Welcher Feiertag darfs sein?

Ein weiterer Feiertag im Norden? Das ist doch eine coole und auch verdiente Sache, oder? Der katholische Süden hat schließlich viel öfter frei. Die niedersächsischen PolitikerInnen machen es unnötig kompliziert, wie Annika Winter feststellt.

Unser Bundesland Niedersachsen macht es sich gern mal kompliziert. Ein neuer Feiertag für Norddeutschland? Erstmal bricht eine Debatte aus, welcher Tag denn nun am besten geeignet wäre. Eigentlich amüsant, wenn das Thema nicht fast zerredet würde.

Wie immer steht die FDP strikt an der Seite der Unternehmen im Land, ist also eher gegen einen weiteren Feiertag (zu teuer!). Die CDU und auch die SPD von Niedersachsen finden den 31. Oktober (Reformationstag – evangelisch), für den sich die restlichen Nordländer entschieden haben, ganz passend und dann, tja, dann kommen die Grünen. Deren Fraktionsvorsitzende Anja Piel ist, wie die Neue Osnabrücker Zeitung berichtet, gegen den Reformationstag und eher für den Weltfrauentag am 8. März. Denn anscheinend gibt es mehr Niedersächsinnen als Protestanten im Land. Und außerdem möchte Piel noch die jüdische Gemeinde, die Muslime und auch die humanistische Union fragen. Wäre es dann nicht korrekt, alle Männer in Niedersachsen zu fragen, ob sie sich dann nicht übergangen fühlen?

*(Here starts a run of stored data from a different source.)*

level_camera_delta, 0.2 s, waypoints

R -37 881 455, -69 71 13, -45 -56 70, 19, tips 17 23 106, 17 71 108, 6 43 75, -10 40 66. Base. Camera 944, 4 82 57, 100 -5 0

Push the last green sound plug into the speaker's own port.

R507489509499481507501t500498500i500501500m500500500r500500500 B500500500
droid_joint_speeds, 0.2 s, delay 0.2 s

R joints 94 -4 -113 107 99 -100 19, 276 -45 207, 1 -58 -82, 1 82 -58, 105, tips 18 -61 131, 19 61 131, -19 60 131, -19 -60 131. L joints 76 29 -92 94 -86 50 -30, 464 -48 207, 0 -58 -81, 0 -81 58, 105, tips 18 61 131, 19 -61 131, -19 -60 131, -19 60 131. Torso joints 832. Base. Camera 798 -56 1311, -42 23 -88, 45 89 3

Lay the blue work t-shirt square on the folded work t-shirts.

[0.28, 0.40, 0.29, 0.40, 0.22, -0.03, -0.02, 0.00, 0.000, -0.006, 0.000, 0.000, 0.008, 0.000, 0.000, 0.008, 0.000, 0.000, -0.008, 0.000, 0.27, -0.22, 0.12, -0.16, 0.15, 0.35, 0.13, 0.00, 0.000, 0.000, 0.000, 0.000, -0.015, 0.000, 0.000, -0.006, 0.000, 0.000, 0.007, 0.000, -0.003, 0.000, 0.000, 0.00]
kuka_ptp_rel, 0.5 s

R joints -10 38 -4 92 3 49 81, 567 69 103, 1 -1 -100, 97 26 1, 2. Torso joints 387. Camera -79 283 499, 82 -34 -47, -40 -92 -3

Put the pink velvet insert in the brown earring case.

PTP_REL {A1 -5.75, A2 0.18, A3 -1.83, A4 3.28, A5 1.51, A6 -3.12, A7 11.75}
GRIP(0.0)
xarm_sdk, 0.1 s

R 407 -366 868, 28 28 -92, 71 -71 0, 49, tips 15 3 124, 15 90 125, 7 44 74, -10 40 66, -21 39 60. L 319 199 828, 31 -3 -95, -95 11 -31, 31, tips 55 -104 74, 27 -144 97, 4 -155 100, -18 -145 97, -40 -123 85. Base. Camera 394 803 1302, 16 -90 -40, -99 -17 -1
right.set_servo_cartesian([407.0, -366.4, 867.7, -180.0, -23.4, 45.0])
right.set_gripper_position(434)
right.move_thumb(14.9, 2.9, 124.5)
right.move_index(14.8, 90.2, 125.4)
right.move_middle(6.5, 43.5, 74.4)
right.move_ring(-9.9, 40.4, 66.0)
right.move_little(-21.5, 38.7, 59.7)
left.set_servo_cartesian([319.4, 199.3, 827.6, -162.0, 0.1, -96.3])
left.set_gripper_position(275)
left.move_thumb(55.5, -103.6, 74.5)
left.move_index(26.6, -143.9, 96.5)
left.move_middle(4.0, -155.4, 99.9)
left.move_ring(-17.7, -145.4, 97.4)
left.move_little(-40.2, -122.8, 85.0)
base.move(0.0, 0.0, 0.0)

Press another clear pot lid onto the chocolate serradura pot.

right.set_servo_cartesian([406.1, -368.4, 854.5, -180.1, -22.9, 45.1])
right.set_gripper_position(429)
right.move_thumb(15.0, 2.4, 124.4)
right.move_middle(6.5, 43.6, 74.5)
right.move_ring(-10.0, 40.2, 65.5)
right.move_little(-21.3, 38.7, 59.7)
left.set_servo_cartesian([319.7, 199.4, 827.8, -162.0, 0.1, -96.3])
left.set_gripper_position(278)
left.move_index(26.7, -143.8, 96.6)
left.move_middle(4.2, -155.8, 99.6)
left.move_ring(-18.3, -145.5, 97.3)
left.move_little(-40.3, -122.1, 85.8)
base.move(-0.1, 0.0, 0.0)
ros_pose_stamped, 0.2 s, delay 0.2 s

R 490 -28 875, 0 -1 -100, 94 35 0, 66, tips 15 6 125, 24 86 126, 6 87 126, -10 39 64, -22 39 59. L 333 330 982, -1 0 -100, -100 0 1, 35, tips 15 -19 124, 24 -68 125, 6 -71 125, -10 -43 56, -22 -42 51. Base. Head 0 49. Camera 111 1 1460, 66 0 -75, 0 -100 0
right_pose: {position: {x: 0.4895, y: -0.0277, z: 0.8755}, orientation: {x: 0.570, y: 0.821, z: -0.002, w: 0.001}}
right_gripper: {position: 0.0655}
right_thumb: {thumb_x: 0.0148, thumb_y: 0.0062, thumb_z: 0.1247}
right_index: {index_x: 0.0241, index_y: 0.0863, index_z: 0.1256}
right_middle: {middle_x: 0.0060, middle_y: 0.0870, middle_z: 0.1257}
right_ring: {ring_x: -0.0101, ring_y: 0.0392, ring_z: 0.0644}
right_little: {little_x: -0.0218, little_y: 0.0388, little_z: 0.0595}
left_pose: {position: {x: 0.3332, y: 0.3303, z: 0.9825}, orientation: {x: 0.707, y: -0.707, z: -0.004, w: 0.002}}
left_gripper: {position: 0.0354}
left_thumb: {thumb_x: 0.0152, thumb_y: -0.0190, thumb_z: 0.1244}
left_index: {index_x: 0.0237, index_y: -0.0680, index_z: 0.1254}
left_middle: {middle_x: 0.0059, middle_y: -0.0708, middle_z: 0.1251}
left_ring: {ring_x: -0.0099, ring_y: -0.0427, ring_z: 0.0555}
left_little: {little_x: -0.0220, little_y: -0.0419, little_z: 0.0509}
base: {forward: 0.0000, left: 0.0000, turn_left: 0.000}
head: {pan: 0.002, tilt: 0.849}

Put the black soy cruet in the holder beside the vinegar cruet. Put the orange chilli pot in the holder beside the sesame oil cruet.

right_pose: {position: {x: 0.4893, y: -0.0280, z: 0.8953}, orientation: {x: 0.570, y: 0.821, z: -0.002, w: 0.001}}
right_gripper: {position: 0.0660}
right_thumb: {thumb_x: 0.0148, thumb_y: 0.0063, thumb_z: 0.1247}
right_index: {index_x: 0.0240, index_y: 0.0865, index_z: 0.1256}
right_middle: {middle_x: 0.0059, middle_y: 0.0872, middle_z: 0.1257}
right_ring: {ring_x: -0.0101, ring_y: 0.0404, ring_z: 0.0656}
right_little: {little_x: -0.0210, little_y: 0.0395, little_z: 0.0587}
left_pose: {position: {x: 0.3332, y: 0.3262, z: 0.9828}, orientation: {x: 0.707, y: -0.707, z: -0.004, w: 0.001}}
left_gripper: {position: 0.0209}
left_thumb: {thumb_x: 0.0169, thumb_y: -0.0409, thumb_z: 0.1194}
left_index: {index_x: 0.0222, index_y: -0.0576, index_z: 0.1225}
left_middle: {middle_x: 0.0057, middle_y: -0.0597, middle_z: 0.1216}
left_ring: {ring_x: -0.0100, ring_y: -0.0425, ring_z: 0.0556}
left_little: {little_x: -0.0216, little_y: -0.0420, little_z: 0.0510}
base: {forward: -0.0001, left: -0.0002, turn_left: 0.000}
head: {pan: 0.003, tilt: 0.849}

Alternativ wurde dann auch noch der 9. Mai (Europatag) mit in den Feiertagslostopf geworfen. Passt immer. Fragt sich, wie es damals die bayrische Landesregierung geschafft hat, Fronleichnam, Mariä Himmelfahrt und Allerheiligen zu selbstverständlichen und unantastbaren gesetzlichen Feiertagen zu machen, gegen die keine religiös motivierten Proteste bekannt sind. Haben sie vielleicht einfach dankend drei freie Tage still und leidend hingenommen? Wir wollen doch einfach nur einen Tag frei!